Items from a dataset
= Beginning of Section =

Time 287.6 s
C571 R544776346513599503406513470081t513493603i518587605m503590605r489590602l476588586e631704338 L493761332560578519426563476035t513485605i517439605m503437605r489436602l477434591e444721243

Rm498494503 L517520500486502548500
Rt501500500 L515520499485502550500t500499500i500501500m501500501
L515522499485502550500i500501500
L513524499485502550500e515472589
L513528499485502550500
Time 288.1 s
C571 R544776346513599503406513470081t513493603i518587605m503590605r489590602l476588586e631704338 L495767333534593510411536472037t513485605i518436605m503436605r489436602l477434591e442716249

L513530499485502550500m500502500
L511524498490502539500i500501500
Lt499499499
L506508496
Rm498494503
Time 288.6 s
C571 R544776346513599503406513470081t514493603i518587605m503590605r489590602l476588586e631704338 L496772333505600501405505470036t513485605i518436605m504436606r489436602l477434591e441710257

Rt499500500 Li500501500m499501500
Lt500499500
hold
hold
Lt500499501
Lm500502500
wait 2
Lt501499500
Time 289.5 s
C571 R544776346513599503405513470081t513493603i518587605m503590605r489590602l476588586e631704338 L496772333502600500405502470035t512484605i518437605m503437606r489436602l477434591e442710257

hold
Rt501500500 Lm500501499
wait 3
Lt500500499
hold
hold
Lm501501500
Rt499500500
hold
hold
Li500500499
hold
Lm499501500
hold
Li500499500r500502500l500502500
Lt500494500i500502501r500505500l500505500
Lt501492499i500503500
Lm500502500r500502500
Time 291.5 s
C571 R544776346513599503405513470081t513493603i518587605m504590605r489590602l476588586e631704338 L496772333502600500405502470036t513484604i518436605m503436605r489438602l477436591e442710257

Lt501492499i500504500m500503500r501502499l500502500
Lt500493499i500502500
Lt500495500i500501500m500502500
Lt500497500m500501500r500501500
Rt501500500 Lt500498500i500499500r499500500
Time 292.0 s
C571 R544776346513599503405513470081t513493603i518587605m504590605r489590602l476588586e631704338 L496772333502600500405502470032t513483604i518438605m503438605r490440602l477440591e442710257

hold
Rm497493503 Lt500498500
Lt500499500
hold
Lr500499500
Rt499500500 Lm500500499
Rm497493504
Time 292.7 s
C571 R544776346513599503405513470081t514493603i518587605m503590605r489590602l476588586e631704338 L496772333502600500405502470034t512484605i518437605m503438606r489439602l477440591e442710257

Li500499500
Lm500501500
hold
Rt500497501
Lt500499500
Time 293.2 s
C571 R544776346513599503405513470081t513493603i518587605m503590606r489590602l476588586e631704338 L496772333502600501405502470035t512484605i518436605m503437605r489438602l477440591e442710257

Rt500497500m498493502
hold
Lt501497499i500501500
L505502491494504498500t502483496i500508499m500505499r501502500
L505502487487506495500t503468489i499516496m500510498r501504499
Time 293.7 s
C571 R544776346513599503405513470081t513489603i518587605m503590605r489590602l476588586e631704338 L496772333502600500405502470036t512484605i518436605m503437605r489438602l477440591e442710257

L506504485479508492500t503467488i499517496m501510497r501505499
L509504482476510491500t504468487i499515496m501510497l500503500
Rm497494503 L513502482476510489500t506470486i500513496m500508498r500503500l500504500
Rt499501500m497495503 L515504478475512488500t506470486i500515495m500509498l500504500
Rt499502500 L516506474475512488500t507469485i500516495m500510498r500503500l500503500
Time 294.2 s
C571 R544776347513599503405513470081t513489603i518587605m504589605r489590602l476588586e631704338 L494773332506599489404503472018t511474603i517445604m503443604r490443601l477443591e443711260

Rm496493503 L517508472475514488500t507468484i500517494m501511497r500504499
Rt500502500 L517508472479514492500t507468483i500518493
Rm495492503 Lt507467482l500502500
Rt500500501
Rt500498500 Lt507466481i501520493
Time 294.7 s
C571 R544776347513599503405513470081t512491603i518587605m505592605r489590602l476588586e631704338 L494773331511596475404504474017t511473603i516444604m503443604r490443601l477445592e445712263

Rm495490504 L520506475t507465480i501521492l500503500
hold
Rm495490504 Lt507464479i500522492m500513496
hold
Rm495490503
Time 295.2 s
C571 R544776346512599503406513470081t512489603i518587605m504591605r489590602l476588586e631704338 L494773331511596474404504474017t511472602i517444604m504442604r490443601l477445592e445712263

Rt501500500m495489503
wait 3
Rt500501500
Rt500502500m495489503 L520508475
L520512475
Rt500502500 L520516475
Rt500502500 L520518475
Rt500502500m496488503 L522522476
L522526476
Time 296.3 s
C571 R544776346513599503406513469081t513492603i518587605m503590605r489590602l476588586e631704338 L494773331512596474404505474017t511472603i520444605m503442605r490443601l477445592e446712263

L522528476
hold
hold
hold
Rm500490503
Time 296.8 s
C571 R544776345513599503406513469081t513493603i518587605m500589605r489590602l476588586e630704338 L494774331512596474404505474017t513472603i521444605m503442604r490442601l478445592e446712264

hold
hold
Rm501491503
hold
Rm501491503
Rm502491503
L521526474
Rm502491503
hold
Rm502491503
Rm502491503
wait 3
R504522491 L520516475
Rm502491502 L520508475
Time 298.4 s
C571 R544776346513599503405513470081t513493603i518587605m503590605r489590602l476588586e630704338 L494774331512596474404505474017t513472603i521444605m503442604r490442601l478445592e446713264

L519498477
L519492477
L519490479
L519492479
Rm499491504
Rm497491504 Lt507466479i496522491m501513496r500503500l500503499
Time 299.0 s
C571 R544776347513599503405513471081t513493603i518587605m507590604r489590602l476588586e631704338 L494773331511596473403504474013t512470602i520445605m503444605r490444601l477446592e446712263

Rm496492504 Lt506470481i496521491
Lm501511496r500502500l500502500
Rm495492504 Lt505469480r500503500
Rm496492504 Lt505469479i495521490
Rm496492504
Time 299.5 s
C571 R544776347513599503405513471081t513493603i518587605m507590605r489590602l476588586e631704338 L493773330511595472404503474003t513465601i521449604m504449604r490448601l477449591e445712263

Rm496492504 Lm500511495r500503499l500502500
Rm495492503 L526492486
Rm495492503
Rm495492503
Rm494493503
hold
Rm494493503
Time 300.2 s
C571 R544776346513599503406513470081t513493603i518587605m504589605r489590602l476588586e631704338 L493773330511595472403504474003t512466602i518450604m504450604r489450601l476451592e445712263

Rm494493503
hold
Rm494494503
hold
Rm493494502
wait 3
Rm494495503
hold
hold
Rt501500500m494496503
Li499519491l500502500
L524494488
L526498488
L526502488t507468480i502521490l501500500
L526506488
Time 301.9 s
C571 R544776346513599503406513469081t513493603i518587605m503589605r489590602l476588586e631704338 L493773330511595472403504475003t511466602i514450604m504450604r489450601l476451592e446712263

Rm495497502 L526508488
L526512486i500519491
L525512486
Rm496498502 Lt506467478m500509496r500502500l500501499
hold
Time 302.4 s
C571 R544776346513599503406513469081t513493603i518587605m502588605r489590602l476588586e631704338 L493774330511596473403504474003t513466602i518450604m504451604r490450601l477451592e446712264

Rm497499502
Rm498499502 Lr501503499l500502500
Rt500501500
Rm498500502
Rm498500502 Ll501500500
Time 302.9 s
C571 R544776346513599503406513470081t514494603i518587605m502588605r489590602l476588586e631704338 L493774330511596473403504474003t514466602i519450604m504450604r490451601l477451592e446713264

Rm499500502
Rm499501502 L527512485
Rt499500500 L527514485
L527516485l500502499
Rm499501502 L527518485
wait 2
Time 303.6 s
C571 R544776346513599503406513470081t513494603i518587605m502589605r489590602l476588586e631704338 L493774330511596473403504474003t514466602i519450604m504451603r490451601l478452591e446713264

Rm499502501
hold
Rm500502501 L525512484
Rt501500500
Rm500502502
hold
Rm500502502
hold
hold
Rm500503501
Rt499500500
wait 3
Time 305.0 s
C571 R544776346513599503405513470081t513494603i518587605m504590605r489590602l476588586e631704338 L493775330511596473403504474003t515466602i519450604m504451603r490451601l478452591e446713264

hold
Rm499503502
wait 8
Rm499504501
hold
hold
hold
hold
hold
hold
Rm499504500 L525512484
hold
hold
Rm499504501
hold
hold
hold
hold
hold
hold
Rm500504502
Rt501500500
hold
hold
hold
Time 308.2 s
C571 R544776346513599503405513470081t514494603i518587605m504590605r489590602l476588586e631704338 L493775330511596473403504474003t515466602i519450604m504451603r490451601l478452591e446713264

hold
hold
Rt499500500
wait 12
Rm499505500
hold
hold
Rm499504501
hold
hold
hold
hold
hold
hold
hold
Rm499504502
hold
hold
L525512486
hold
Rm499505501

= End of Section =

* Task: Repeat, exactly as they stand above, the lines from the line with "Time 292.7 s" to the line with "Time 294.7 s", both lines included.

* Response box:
Time 292.7 s
C571 R544776346513599503405513470081t514493603i518587605m503590605r489590602l476588586e631704338 L496772333502600500405502470034t512484605i518437605m503438606r489439602l477440591e442710257

Li500499500
Lm500501500
hold
Rt500497501
Lt500499500
Time 293.2 s
C571 R544776346513599503405513470081t513493603i518587605m503590606r489590602l476588586e631704338 L496772333502600501405502470035t512484605i518436605m503437605r489438602l477440591e442710257

Rt500497500m498493502
hold
Lt501497499i500501500
L505502491494504498500t502483496i500508499m500505499r501502500
L505502487487506495500t503468489i499516496m500510498r501504499
Time 293.7 s
C571 R544776346513599503405513470081t513489603i518587605m503590605r489590602l476588586e631704338 L496772333502600500405502470036t512484605i518436605m503437605r489438602l477440591e442710257

L506504485479508492500t503467488i499517496m501510497r501505499
L509504482476510491500t504468487i499515496m501510497l500503500
Rm497494503 L513502482476510489500t506470486i500513496m500508498r500503500l500504500
Rt499501500m497495503 L515504478475512488500t506470486i500515495m500509498l500504500
Rt499502500 L516506474475512488500t507469485i500516495m500510498r500503500l500503500
Time 294.2 s
C571 R544776347513599503405513470081t513489603i518587605m504589605r489590602l476588586e631704338 L494773332506599489404503472018t511474603i517445604m503443604r490443601l477443591e443711260

Rm496493503 L517508472475514488500t507468484i500517494m501511497r500504499
Rt500502500 L517508472479514492500t507468483i500518493
Rm495492503 Lt507467482l500502500
Rt500500501
Rt500498500 Lt507466481i501520493
Time 294.7 s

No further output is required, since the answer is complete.